This study highlights the gulf that exists between the needs of Muslim people with diabetes who wish to fast during Ramadan and the knowledge of, and advice given by, health professionals on the subject. The challenge for health professionals is to offer effective therapeutic options so that people with diabetes who wish to fast during Ramadan can do so safely. At the present time, this need is not being met.

The Ramadan fast, during which no food or drink is consumed during daylight hours, is one of the five pillars of the Islamic faith. Fasting is believed to encourage self-control, purification, spiritual strength and awareness of those less fortunate (Maqsood, 1995). Ramadan lasts for one lunar month, and this year begins in mid-October.

Those who have health problems are exempt from fasting and this can include people with diabetes. However, often people with diabetes do not regard their condition as an illness and therefore do not expect exemption from fasting (Lakhdar, 1998).

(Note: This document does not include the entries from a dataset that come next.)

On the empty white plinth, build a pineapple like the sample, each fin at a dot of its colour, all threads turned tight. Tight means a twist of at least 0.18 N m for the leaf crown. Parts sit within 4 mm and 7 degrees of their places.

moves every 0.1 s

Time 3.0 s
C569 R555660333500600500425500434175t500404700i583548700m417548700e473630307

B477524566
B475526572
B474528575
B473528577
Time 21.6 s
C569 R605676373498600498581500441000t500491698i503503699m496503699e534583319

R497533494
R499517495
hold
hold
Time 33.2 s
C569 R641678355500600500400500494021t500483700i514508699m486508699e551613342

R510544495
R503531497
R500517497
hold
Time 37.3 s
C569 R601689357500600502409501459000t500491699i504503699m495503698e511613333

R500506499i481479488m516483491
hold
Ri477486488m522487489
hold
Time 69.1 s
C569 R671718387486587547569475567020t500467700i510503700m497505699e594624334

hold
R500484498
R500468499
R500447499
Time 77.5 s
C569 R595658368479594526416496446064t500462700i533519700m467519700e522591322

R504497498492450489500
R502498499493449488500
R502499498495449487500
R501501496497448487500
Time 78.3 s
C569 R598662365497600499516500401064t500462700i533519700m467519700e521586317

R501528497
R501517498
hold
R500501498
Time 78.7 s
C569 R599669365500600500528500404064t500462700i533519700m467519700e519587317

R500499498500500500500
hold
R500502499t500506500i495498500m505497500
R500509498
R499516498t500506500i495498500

In Lothian, Scotland, approximately 1% of the population are Muslim (General Register Office for Scotland, 2003). A majority of these people are of South Asian origin. Their chances of having diabetes are four times that of the Caucasian population (Mather et al, 1985). They are more likely to develop the complications of diabetes (Mather et al, 1998) and to develop them earlier in life (Singh, 1986). It is therefore essential that health professionals are aware of aspects of culture and belief that can affect the diabetes control of someone who is Muslim, and tailor their treatment and advice accordingly.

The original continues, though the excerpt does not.